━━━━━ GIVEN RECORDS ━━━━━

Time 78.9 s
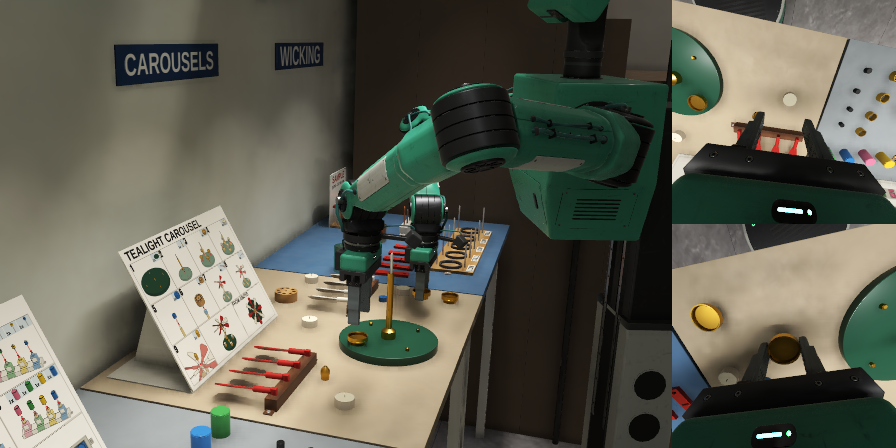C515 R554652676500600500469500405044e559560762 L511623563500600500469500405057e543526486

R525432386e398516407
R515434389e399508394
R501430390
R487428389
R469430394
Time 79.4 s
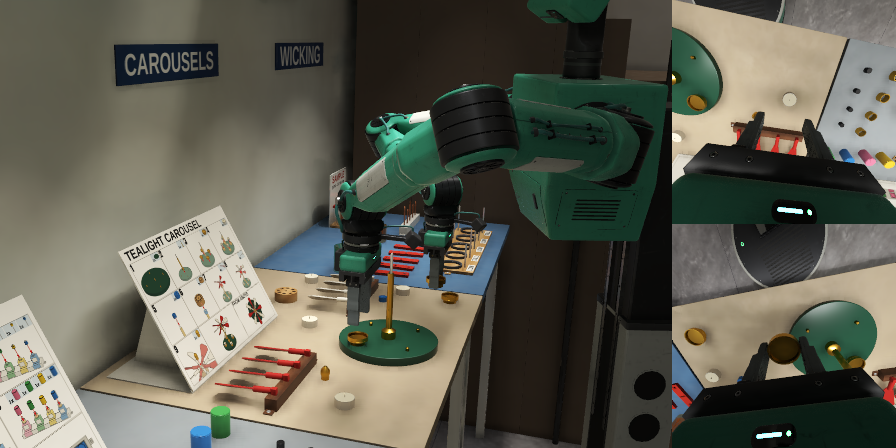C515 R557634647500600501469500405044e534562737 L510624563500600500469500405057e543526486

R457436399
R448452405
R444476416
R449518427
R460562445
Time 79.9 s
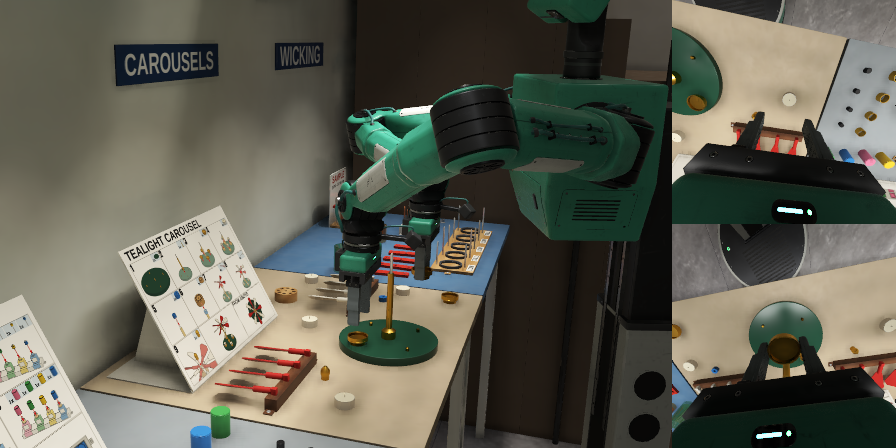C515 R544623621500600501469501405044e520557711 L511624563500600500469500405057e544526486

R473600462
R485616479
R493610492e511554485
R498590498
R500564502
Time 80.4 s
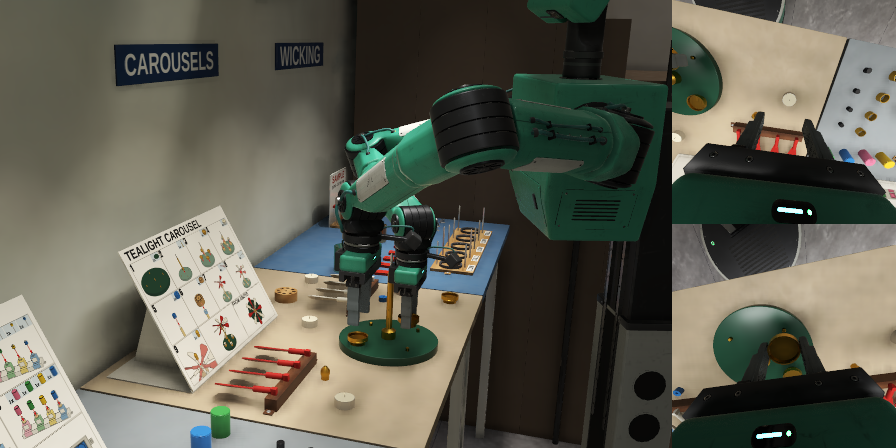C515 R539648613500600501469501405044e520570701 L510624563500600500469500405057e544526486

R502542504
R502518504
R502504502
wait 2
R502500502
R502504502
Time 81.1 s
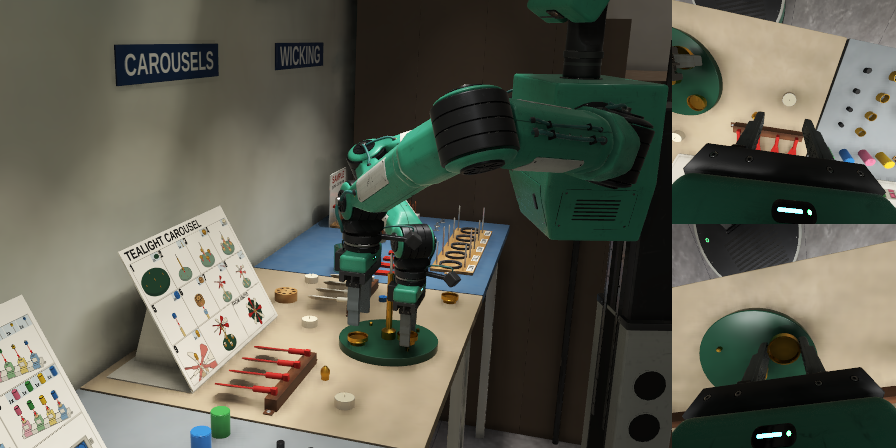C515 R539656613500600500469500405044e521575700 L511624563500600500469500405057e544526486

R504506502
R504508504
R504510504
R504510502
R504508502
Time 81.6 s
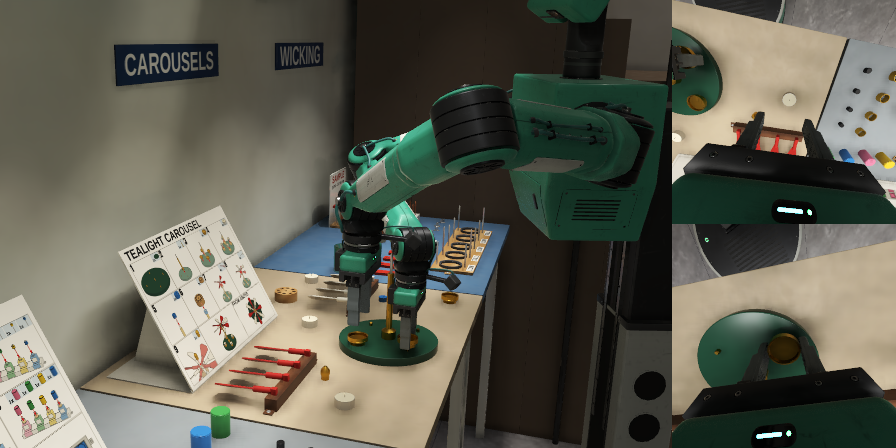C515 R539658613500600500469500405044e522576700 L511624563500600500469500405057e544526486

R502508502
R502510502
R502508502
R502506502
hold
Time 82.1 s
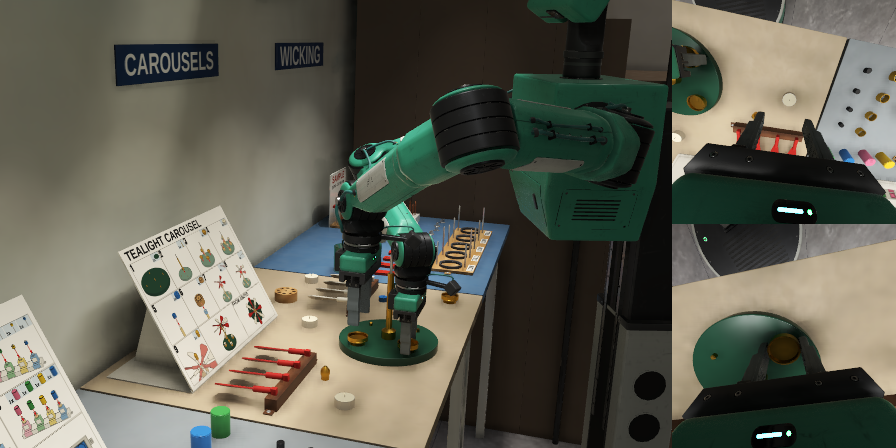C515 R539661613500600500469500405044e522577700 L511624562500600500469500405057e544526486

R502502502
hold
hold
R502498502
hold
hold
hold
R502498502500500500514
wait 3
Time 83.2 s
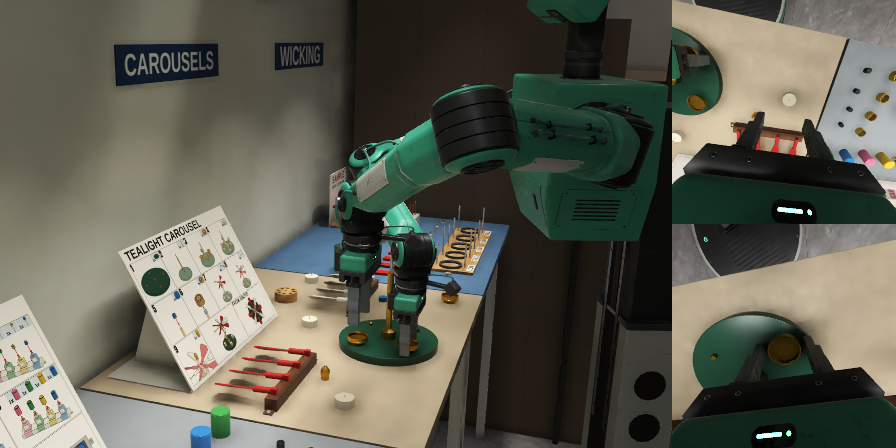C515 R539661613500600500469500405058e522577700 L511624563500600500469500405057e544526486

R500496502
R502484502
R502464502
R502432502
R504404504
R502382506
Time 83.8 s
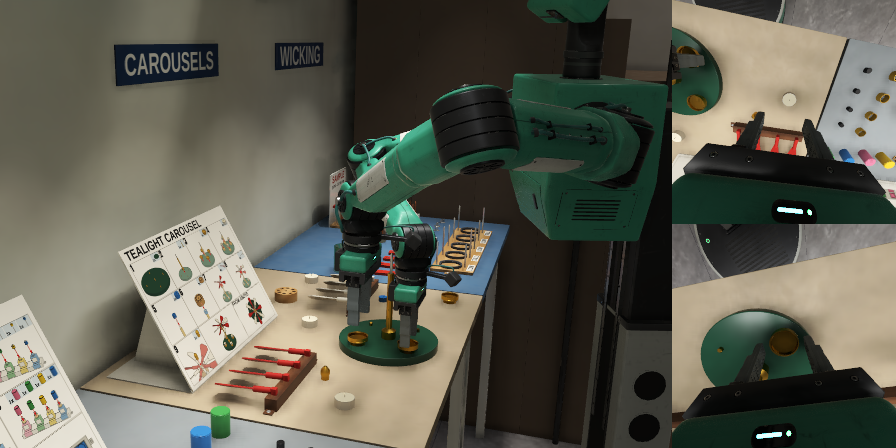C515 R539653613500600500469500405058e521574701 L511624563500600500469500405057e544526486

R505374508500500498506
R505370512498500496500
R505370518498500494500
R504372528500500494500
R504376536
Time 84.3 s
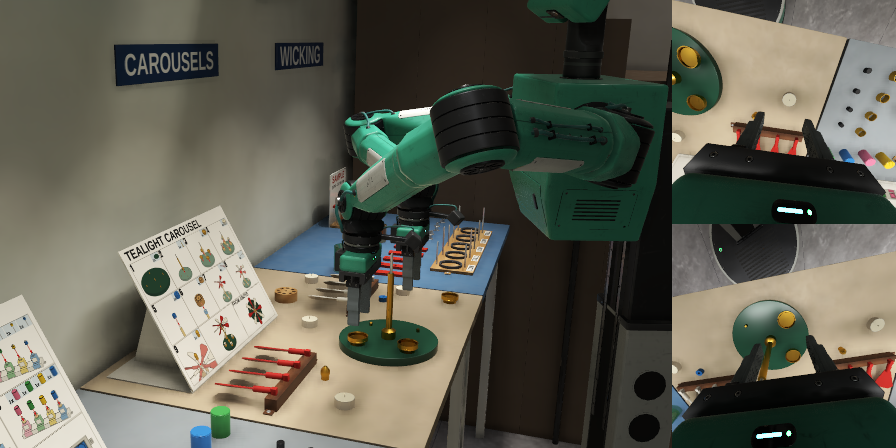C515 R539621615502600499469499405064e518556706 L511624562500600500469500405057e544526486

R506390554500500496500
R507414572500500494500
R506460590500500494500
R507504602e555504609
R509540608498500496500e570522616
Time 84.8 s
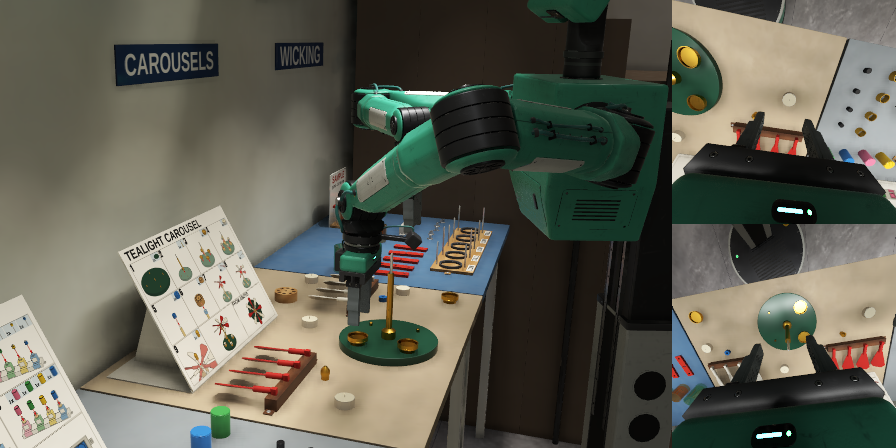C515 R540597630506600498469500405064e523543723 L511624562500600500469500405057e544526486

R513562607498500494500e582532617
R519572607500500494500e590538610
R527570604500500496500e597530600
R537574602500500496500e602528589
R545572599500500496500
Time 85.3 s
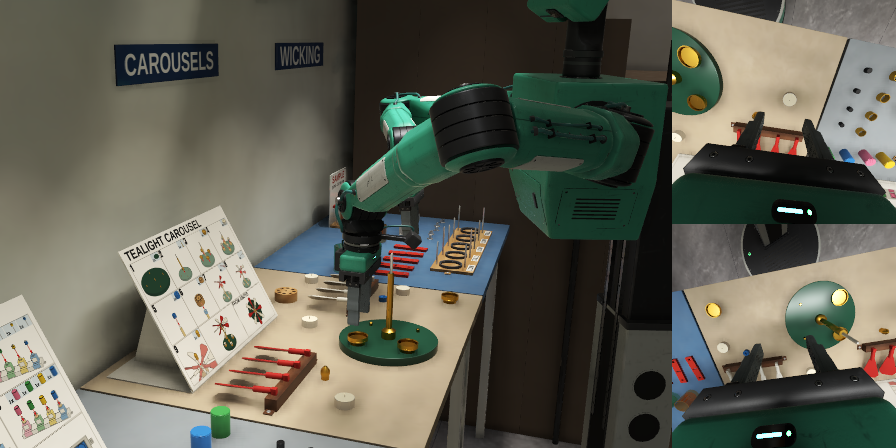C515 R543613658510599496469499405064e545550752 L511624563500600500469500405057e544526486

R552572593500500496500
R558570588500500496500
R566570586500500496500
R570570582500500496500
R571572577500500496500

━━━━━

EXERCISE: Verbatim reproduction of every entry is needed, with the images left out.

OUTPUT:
Time 78.9 s
C515 R554652676500600500469500405044e559560762 L511623563500600500469500405057e543526486

R525432386e398516407
R515434389e399508394
R501430390
R487428389
R469430394
Time 79.4 s
C515 R557634647500600501469500405044e534562737 L510624563500600500469500405057e543526486

R457436399
R448452405
R444476416
R449518427
R460562445
Time 79.9 s
C515 R544623621500600501469501405044e520557711 L511624563500600500469500405057e544526486

R473600462
R485616479
R493610492e511554485
R498590498
R500564502
Time 80.4 s
C515 R539648613500600501469501405044e520570701 L510624563500600500469500405057e544526486

R502542504
R502518504
R502504502
wait 2
R502500502
R502504502
Time 81.1 s
C515 R539656613500600500469500405044e521575700 L511624563500600500469500405057e544526486

R504506502
R504508504
R504510504
R504510502
R504508502
Time 81.6 s
C515 R539658613500600500469500405044e522576700 L511624563500600500469500405057e544526486

R502508502
R502510502
R502508502
R502506502
hold
Time 82.1 s
C515 R539661613500600500469500405044e522577700 L511624562500600500469500405057e544526486

R502502502
hold
hold
R502498502
hold
hold
hold
R502498502500500500514
wait 3
Time 83.2 s
C515 R539661613500600500469500405058e522577700 L511624563500600500469500405057e544526486

R500496502
R502484502
R502464502
R502432502
R504404504
R502382506
Time 83.8 s
C515 R539653613500600500469500405058e521574701 L511624563500600500469500405057e544526486

R505374508500500498506
R505370512498500496500
R505370518498500494500
R504372528500500494500
R504376536
Time 84.3 s
C515 R539621615502600499469499405064e518556706 L511624562500600500469500405057e544526486

R506390554500500496500
R507414572500500494500
R506460590500500494500
R507504602e555504609
R509540608498500496500e570522616
Time 84.8 s
C515 R540597630506600498469500405064e523543723 L511624562500600500469500405057e544526486

R513562607498500494500e582532617
R519572607500500494500e590538610
R527570604500500496500e597530600
R537574602500500496500e602528589
R545572599500500496500
Time 85.3 s
C515 R543613658510599496469499405064e545550752 L511624563500600500469500405057e544526486

R552572593500500496500
R558570588500500496500
R566570586500500496500
R570570582500500496500
R571572577500500496500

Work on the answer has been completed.